The barbed wire was weird stuff, and dangerous, as Preston found out when he was helping to stretch it out. Thick protective gloves were needed. The rolls were extremely thick and weighed a couple of hundred pounds. The forklift had been needed to transport them to the gate, which was pretty tough for the little guy on an uneven road surface with its small wheels. It had taken most of the morning to string out the first six rolls. Each roll was placed on the ground and the wire end tied to Preston’s truck. He pulled it away from the roll and the round wire formation just elongated out 100 feet and became a twisted length of dangerous wire, three feet high and three feet in diameter. The next one was pulled out next to the first one, and then the third was placed on top of the first two, creating a triangular effect and becoming a six foot high wall.
The same was done on the other side of the gate, and then the gate was dressed in cut sections of the wire. It still moved, but was virtually impenetrable when shut. Preston left the men and his truck to complete the next 100 feet and returned to inspect the runway.
“Hi Jennifer, Preston here,” he responded to her call. It was pretty quiet in the house with several members gone and the new arrivals still sleeping.
“Hi Preston, I’m about 20 minutes out coming in a little heavier this time. I have some Christmas gifts for you from the Rockies,” she replied.
“Wind from the north, five to ten miles an hour, temperature 38 degrees, runway lights are removed, you have the whole field. Over.”
“Roger,” she replied. “Will be coming in from the south, unpacking, and then refueling at your neigh
bors to the south. They are now up and running and selling gas.”
“Good to hear that. We are heading out anyway to get some extra, just in case, but I’ll wait for you,” he replied.
She came in, her rear tires hitting hard on the ground several feet before the beginning of the asphalt and using the whole runway this time, her propellers on full feathering, breaking down her speed. This time, he did see plumes of blue smoke spew out from the tires as she came to a heavy stop.
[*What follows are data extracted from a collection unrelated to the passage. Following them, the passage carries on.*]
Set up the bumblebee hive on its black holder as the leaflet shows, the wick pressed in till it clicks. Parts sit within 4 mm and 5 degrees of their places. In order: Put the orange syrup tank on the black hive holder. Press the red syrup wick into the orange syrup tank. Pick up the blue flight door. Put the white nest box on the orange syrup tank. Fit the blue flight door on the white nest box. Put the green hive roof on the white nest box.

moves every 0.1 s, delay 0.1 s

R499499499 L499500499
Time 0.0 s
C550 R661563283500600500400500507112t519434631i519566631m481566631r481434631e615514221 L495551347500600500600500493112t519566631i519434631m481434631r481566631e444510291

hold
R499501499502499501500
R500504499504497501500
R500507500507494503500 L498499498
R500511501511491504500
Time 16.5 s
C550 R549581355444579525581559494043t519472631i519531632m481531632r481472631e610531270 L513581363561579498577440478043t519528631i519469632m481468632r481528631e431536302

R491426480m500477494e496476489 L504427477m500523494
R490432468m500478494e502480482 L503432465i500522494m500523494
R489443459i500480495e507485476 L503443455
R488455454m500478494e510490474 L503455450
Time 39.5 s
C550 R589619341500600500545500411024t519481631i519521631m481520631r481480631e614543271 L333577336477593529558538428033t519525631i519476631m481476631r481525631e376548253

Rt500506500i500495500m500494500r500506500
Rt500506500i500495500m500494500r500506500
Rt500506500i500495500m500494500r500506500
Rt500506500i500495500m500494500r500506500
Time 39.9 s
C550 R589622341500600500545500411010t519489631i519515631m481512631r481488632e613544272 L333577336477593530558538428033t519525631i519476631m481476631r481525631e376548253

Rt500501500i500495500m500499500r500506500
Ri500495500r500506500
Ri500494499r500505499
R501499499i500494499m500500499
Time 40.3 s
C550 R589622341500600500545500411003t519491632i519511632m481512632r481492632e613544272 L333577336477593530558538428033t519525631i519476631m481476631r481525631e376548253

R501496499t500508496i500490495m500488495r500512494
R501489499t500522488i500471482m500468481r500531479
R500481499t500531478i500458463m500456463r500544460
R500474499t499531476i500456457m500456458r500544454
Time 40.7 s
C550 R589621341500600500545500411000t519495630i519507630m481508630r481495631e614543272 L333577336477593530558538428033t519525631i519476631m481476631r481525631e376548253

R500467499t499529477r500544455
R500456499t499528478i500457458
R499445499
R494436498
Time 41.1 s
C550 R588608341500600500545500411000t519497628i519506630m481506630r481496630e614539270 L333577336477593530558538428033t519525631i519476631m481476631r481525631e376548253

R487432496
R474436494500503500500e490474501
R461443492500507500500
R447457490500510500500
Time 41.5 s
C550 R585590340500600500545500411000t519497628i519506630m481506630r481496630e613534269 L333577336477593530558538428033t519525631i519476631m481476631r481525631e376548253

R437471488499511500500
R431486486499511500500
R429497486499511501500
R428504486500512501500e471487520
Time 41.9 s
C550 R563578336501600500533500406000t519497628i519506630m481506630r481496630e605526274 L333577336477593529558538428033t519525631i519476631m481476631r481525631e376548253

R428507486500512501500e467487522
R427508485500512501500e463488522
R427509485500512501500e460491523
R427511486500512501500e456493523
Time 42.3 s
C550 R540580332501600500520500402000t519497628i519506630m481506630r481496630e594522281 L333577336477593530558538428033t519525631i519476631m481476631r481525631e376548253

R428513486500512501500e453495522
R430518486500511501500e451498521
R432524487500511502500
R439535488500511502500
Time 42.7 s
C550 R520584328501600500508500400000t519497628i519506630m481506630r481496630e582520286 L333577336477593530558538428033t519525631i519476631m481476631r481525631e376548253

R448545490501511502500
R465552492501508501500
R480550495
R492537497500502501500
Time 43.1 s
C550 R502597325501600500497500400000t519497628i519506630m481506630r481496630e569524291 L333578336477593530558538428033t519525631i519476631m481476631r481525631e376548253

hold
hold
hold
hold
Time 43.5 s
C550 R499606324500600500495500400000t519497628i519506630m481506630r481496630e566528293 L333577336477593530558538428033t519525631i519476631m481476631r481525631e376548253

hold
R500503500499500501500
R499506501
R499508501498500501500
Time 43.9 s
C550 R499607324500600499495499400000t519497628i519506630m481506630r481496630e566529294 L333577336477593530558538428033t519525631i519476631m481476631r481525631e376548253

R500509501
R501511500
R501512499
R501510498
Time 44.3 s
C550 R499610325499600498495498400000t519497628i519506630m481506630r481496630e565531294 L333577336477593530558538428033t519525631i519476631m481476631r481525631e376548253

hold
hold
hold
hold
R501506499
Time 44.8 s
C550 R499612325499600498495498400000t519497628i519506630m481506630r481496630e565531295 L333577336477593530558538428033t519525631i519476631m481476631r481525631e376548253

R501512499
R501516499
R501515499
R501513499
He was surprised to see a small, camouflaged bulldozer and a second forklift back out of the rear of the C-130. That was not all. There were another two dozen troops, tents, two porta-potties, boxes of rations, gas cylinders, and another dozen rolls of barbed wire. Then three large mortars, nearly five feet tall, and dozens of cases of mortar bombs on pallets were lifted out. Lastly, bags of what looked like sandbag cases, on plastic wrapped pallets were forklifted out.
“We are digging in here,” stated Jennifer, standing next to Preston and wiping her face with a cloth. “We are planning to increase your perimeter around the airfield, take down the brush and the trees with our old Vietnam museum-piece mini-dozer here, stolen from Hill’s museum, and set up a perimeter of sandbagged mortar and machine gun placements—especially around the entrance, which should have the barbed wire up and ready to repel any unwanted people.”
“Yes, we installed the first 200 feet of it this morning. Horrible stuff, that barbed wire,” Preston replied. “We are going to need at least 600 yards of the stuff just for the front area and I worked out another 700-800 yards to cover the sides. The rest of the perimeter should be OK with the natural water boundary. We can’t do the whole lot?”